How do I get this text residing within the tags using Beautiful Soup?

I want to fetch the number 121 from the above code. But the soup object that I am getting is not showing the number.
Link to my Image
[<div class="open_pln" id="pln_1">
<ul>
<li>
<div class="box_check_txt">
<input id="cp1" name="cp1" onclick="change_plan(2,102,2);" type="checkbox"/>
<label for="cp1"><span class="green"></span></label>
</div>
</li>
<li id="li_open"><span>Desk</span> <br/></li>
<li> </li>
</ul>
</div>]
The number 121 for open offices is not inside HTML code, but in the JavaScript. You can use regex to extract it:
import re
import requests
url ='https://www.coworker.com/search/los-angeles/ca/united-states'
htmlpage = requests.get(url).text
open_offices = re.findall(r'var openOffices\s*=\s*(\d+)', htmlpage)[0]

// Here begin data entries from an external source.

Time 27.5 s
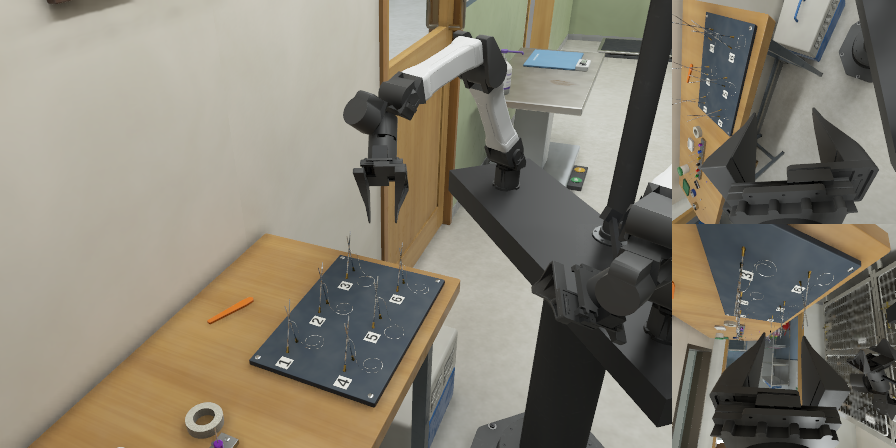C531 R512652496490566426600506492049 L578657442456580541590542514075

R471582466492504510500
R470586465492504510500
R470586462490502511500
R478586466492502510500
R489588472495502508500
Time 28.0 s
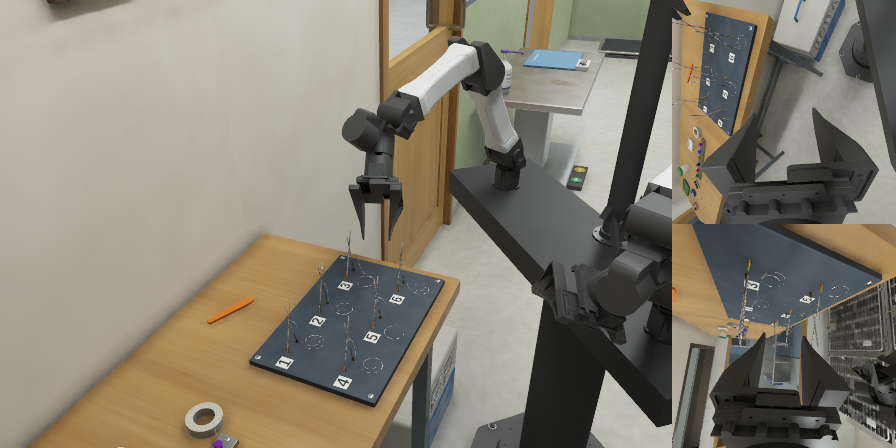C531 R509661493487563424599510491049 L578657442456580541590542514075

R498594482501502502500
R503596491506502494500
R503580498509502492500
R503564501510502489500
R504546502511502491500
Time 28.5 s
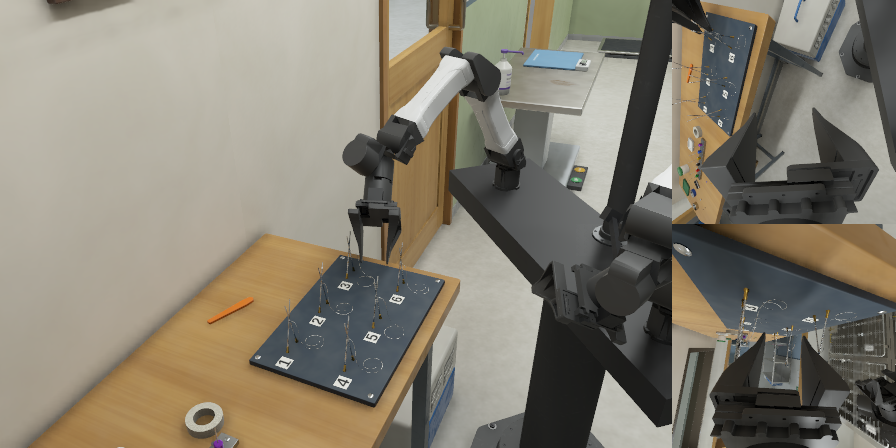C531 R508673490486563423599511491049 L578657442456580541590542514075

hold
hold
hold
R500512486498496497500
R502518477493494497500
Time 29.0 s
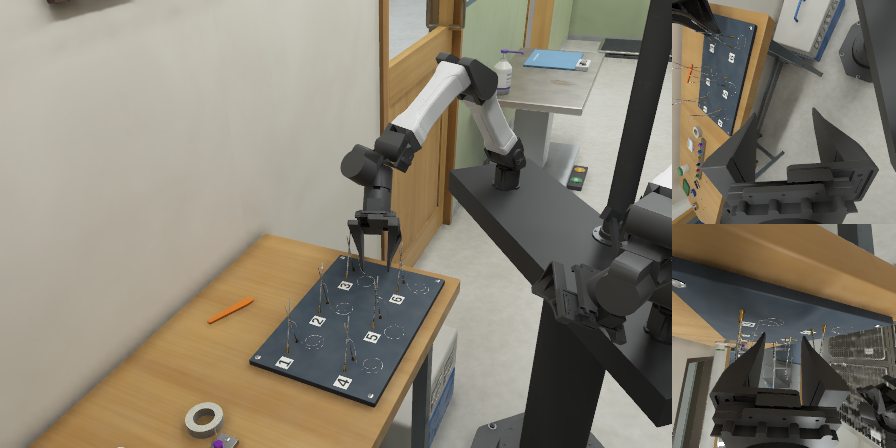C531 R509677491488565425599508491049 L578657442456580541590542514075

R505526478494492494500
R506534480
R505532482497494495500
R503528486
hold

private_offices = re.findall(r'var privateOffices\s*=\s*(\d+)', htmlpage)[0]
print('Open offices: {}'.format(open_offices))
print('Private offices: {}'.format(private_offices))
Prints:
Open offices: 121
Private offices: 40
Without re module:
import requests
from bs4 import BeautifulSoup
url ='https://www.coworker.com/search/los-angeles/ca/united-states'
res = requests.get(url)
soup = BeautifulSoup(res.text,"lxml")
searchstr = "var openOffices = "
script = soup.select_one(f"script:contains('{searchstr}')").text
print(script.split(searchstr)[1].split(";")[0])
Output:
121
you have to find all the li attribute using soup like this -
attribute=req["li"]
all_links = soup.find_all(attribute)
for link in all_links:
print(link.text.strip())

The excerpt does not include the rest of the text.